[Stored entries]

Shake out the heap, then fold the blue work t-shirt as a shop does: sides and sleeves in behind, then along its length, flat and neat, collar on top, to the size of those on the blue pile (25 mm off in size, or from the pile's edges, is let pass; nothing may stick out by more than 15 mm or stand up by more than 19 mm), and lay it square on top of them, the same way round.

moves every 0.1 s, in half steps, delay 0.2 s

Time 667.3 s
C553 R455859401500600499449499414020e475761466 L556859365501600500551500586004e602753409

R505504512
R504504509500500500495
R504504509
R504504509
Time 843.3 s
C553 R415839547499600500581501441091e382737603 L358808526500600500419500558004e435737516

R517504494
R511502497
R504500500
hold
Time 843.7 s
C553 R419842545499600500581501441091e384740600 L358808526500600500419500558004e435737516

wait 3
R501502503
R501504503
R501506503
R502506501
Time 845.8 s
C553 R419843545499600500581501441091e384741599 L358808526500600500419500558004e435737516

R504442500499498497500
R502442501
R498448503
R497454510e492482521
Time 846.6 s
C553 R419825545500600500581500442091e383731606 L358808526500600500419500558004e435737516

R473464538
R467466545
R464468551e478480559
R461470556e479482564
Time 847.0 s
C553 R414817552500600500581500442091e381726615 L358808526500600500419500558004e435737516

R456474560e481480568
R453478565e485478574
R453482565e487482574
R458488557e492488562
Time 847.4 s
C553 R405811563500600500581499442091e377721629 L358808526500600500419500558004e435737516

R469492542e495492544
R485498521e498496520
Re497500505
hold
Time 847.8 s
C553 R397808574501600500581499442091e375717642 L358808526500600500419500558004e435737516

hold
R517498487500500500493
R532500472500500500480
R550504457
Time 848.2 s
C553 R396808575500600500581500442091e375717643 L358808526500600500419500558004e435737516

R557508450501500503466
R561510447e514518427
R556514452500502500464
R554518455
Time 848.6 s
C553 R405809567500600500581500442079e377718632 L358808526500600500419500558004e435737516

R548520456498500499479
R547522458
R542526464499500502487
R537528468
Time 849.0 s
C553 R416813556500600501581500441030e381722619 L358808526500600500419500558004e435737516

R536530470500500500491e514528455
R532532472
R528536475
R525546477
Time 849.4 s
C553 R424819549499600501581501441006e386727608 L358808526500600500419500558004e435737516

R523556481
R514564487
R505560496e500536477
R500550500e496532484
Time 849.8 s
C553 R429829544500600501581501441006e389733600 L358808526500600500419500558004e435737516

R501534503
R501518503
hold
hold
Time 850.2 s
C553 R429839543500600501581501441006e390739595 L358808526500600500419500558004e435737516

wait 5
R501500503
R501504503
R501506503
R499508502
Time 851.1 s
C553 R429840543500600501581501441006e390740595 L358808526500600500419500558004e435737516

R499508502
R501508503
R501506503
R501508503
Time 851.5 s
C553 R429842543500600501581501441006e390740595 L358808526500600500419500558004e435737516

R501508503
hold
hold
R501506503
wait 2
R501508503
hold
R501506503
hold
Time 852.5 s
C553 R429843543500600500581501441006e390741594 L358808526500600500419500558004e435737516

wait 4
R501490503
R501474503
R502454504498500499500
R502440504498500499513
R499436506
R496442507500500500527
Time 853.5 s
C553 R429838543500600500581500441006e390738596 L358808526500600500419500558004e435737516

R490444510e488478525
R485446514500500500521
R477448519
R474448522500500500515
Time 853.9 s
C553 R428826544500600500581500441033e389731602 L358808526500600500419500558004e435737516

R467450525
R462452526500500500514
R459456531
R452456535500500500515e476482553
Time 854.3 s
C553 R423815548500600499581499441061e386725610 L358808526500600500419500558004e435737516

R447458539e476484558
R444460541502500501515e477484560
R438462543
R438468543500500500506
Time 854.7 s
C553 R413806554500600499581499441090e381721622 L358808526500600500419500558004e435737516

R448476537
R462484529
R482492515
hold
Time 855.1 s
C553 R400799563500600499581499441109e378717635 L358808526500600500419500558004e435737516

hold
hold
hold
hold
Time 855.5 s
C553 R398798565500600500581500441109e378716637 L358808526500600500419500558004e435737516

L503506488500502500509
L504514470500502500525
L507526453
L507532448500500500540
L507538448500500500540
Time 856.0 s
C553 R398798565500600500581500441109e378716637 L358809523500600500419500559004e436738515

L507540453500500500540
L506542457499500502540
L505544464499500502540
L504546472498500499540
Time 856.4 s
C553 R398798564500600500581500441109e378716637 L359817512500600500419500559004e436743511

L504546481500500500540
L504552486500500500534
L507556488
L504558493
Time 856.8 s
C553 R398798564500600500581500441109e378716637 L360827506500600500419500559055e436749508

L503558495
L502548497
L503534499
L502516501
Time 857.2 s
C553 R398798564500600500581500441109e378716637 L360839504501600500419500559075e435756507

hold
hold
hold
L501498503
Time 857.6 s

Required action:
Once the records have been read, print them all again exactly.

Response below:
Shake out the heap, then fold the blue work t-shirt as a shop does: sides and sleeves in behind, then along its length, flat and neat, collar on top, to the size of those on the blue pile (25 mm off in size, or from the pile's edges, is let pass; nothing may stick out by more than 15 mm or stand up by more than 19 mm), and lay it square on top of them, the same way round.

moves every 0.1 s, in half steps, delay 0.2 s

Time 667.3 s
C553 R455859401500600499449499414020e475761466 L556859365501600500551500586004e602753409

R505504512
R504504509500500500495
R504504509
R504504509
Time 843.3 s
C553 R415839547499600500581501441091e382737603 L358808526500600500419500558004e435737516

R517504494
R511502497
R504500500
hold
Time 843.7 s
C553 R419842545499600500581501441091e384740600 L358808526500600500419500558004e435737516

wait 3
R501502503
R501504503
R501506503
R502506501
Time 845.8 s
C553 R419843545499600500581501441091e384741599 L358808526500600500419500558004e435737516

R504442500499498497500
R502442501
R498448503
R497454510e492482521
Time 846.6 s
C553 R419825545500600500581500442091e383731606 L358808526500600500419500558004e435737516

R473464538
R467466545
R464468551e478480559
R461470556e479482564
Time 847.0 s
C553 R414817552500600500581500442091e381726615 L358808526500600500419500558004e435737516

R456474560e481480568
R453478565e485478574
R453482565e487482574
R458488557e492488562
Time 847.4 s
C553 R405811563500600500581499442091e377721629 L358808526500600500419500558004e435737516

R469492542e495492544
R485498521e498496520
Re497500505
hold
Time 847.8 s
C553 R397808574501600500581499442091e375717642 L358808526500600500419500558004e435737516

hold
R517498487500500500493
R532500472500500500480
R550504457
Time 848.2 s
C553 R396808575500600500581500442091e375717643 L358808526500600500419500558004e435737516

R557508450501500503466
R561510447e514518427
R556514452500502500464
R554518455
Time 848.6 s
C553 R405809567500600500581500442079e377718632 L358808526500600500419500558004e435737516

R548520456498500499479
R547522458
R542526464499500502487
R537528468
Time 849.0 s
C553 R416813556500600501581500441030e381722619 L358808526500600500419500558004e435737516

R536530470500500500491e514528455
R532532472
R528536475
R525546477
Time 849.4 s
C553 R424819549499600501581501441006e386727608 L358808526500600500419500558004e435737516

R523556481
R514564487
R505560496e500536477
R500550500e496532484
Time 849.8 s
C553 R429829544500600501581501441006e389733600 L358808526500600500419500558004e435737516

R501534503
R501518503
hold
hold
Time 850.2 s
C553 R429839543500600501581501441006e390739595 L358808526500600500419500558004e435737516

wait 5
R501500503
R501504503
R501506503
R499508502
Time 851.1 s
C553 R429840543500600501581501441006e390740595 L358808526500600500419500558004e435737516

R499508502
R501508503
R501506503
R501508503
Time 851.5 s
C553 R429842543500600501581501441006e390740595 L358808526500600500419500558004e435737516

R501508503
hold
hold
R501506503
wait 2
R501508503
hold
R501506503
hold
Time 852.5 s
C553 R429843543500600500581501441006e390741594 L358808526500600500419500558004e435737516

wait 4
R501490503
R501474503
R502454504498500499500
R502440504498500499513
R499436506
R496442507500500500527
Time 853.5 s
C553 R429838543500600500581500441006e390738596 L358808526500600500419500558004e435737516

R490444510e488478525
R485446514500500500521
R477448519
R474448522500500500515
Time 853.9 s
C553 R428826544500600500581500441033e389731602 L358808526500600500419500558004e435737516

R467450525
R462452526500500500514
R459456531
R452456535500500500515e476482553
Time 854.3 s
C553 R423815548500600499581499441061e386725610 L358808526500600500419500558004e435737516

R447458539e476484558
R444460541502500501515e477484560
R438462543
R438468543500500500506
Time 854.7 s
C553 R413806554500600499581499441090e381721622 L358808526500600500419500558004e435737516

R448476537
R462484529
R482492515
hold
Time 855.1 s
C553 R400799563500600499581499441109e378717635 L358808526500600500419500558004e435737516

hold
hold
hold
hold
Time 855.5 s
C553 R398798565500600500581500441109e378716637 L358808526500600500419500558004e435737516

L503506488500502500509
L504514470500502500525
L507526453
L507532448500500500540
L507538448500500500540
Time 856.0 s
C553 R398798565500600500581500441109e378716637 L358809523500600500419500559004e436738515

L507540453500500500540
L506542457499500502540
L505544464499500502540
L504546472498500499540
Time 856.4 s
C553 R398798564500600500581500441109e378716637 L359817512500600500419500559004e436743511

L504546481500500500540
L504552486500500500534
L507556488
L504558493
Time 856.8 s
C553 R398798564500600500581500441109e378716637 L360827506500600500419500559055e436749508

L503558495
L502548497
L503534499
L502516501
Time 857.2 s
C553 R398798564500600500581500441109e378716637 L360839504501600500419500559075e435756507

hold
hold
hold
L501498503
Time 857.6 s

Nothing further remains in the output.